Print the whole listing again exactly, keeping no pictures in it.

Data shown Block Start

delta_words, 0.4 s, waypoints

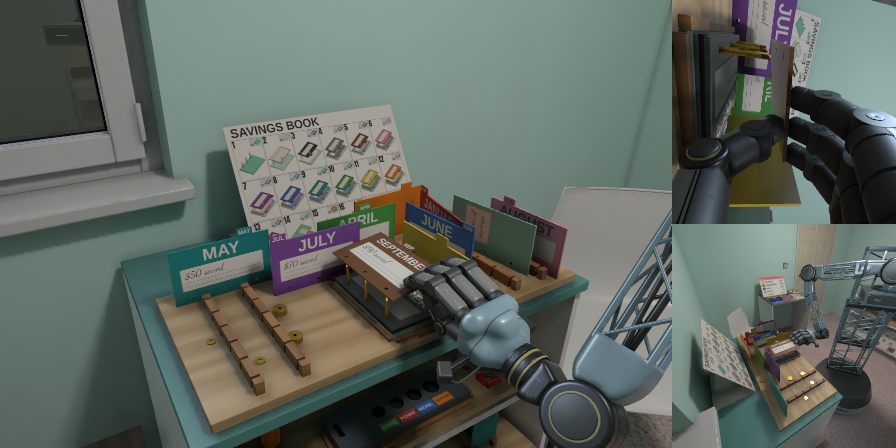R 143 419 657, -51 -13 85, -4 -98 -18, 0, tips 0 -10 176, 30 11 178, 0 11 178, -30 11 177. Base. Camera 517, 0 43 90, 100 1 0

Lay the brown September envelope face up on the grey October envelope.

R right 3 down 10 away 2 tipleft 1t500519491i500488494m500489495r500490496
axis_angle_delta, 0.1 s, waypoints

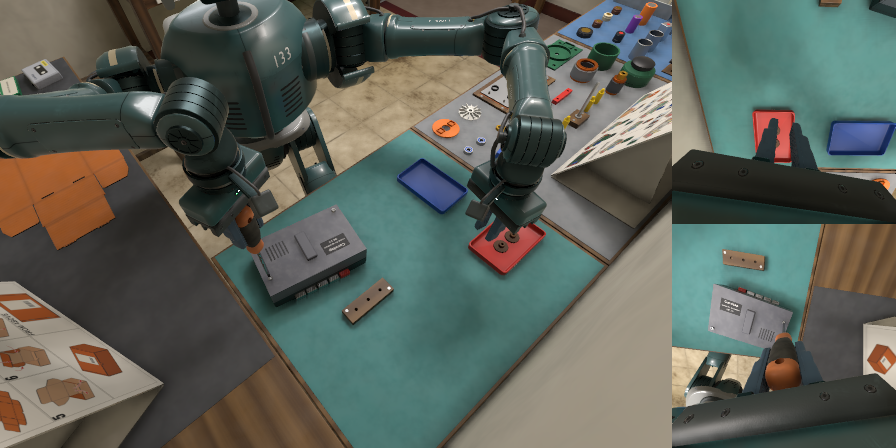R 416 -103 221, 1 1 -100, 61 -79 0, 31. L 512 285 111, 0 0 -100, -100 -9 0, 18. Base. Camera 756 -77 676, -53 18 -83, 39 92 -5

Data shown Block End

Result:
delta_words, 0.4 s, waypoints

R 143 419 657, -51 -13 85, -4 -98 -18, 0, tips 0 -10 176, 30 11 178, 0 11 178, -30 11 177. Base. Camera 517, 0 43 90, 100 1 0

Lay the brown September envelope face up on the grey October envelope.

R right 3 down 10 away 2 tipleft 1t500519491i500488494m500489495r500490496
axis_angle_delta, 0.1 s, waypoints

R 416 -103 221, 1 1 -100, 61 -79 0, 31. L 512 285 111, 0 0 -100, -100 -9 0, 18. Base. Camera 756 -77 676, -53 18 -83, 39 92 -5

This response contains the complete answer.